Later, lying next to Margaret as she sleeps, I sense a tingling in my feet and ankles and up into my calves. It is the opposite of numbness. My muscles are awake, my blood moves freely. This halo of warmth creeps over my knees, easing space into the joints, letting the bones of my thighs settle into the mattress. It lingers over my belly, and my gut goes slack, unclenching the muscles at the base of my spine. My lower ribs rise with my breath up off my stomach, stretching the skin from navel to sternum, arching my back. It feels as if my lungs have doubled in size, allowing me to swallow air in great gulp-fulls. My shoulders fall back, my throat opens, the tingling warms my jaw and scalp and then moves through into the folds of my brain, releasing it away from my forehead, letting it rest against the back of my skull. Thus it is that the beast passes out of me, to hover in the darkness above, faceless still, but quarry now, its hours numbered.

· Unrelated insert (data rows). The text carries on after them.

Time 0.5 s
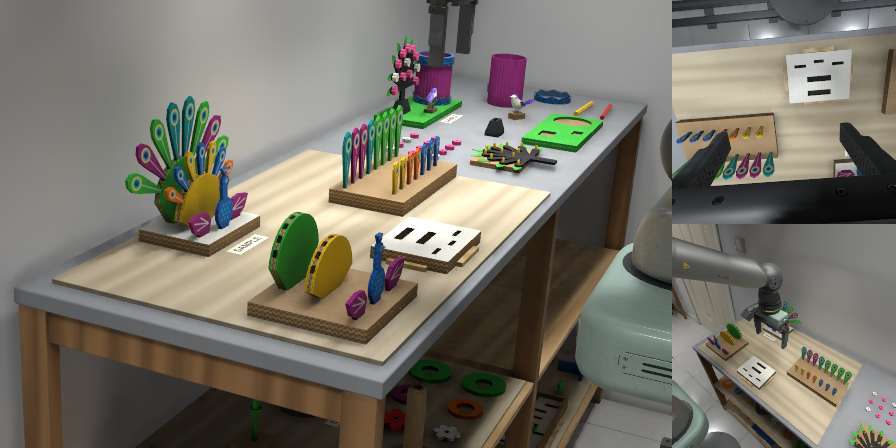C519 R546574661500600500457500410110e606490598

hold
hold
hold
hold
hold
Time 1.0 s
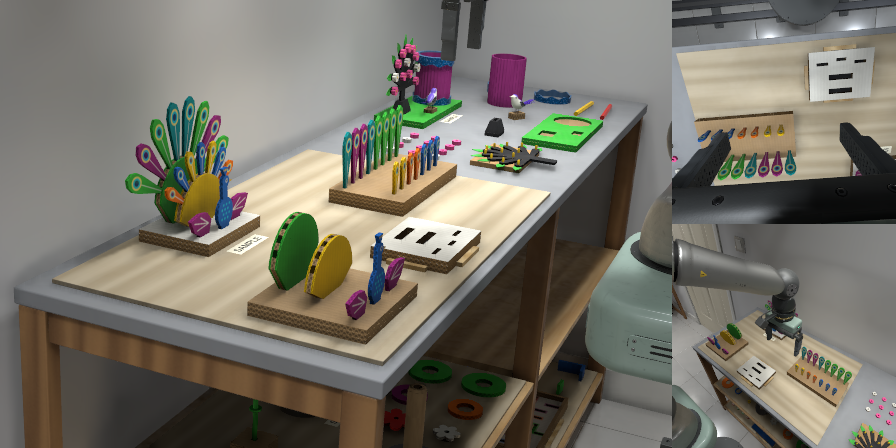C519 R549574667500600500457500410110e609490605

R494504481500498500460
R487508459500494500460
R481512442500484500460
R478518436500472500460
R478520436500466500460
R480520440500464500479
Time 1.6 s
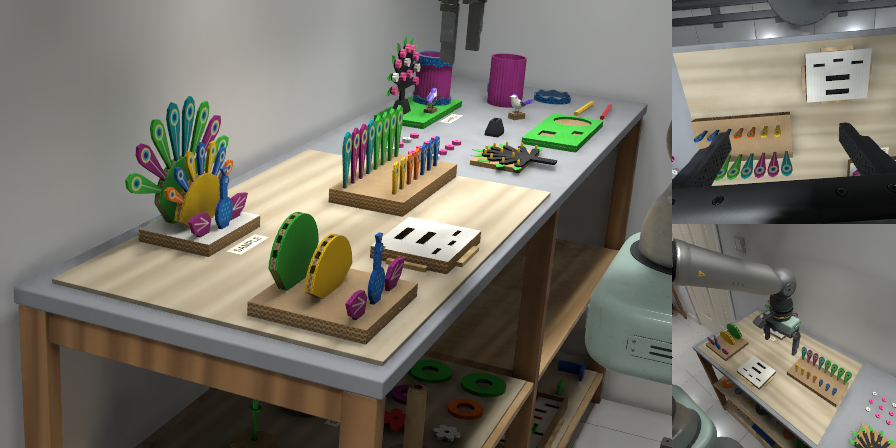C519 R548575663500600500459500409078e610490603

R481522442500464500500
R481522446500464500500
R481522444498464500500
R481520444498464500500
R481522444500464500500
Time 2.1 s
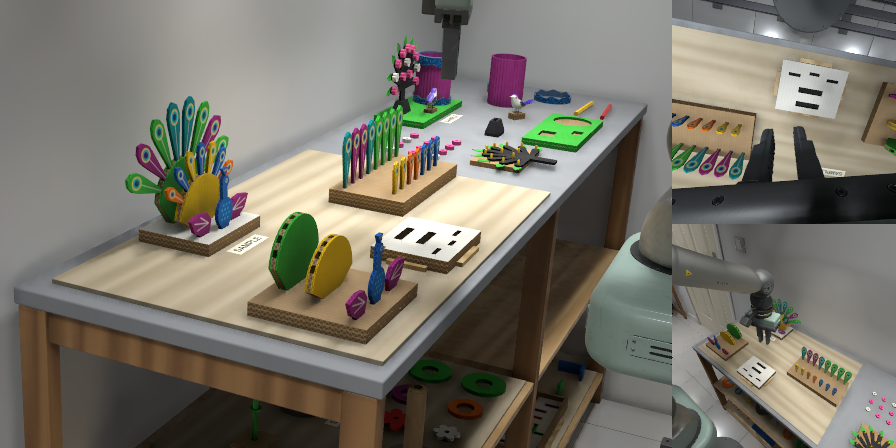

I get up before dawn, rousing no one but Kelsey, who lifts her head from her blanket in anticipation of her walk, and then scampers toward where the leash hangs by the back door. I pat her on the head, and leave her there, getting what I need from the tool drawer, and going out the other way, through the front door, closing it quietly behind me. Outside, in the charcoal light, it is blessedly cool, as if the fever of summer has broken. It’s still too dark to make out the far side of the sloping meadow at the end of the street. The dew-covered grass blends into the trees silhouetted against the barely brightening sky.

It is the fallow field next to my parents’ cottage, where I played in the tall grass; and the field behind the octagonal house, where I cut paths for the children to ride on; and the hillside in Scotland where I walked with Margaret; and the woodland meadow on the island in Maine. All of these are given back to me now, the landscapes of my happiness, returning in this damp calm, limpid and flooded with life.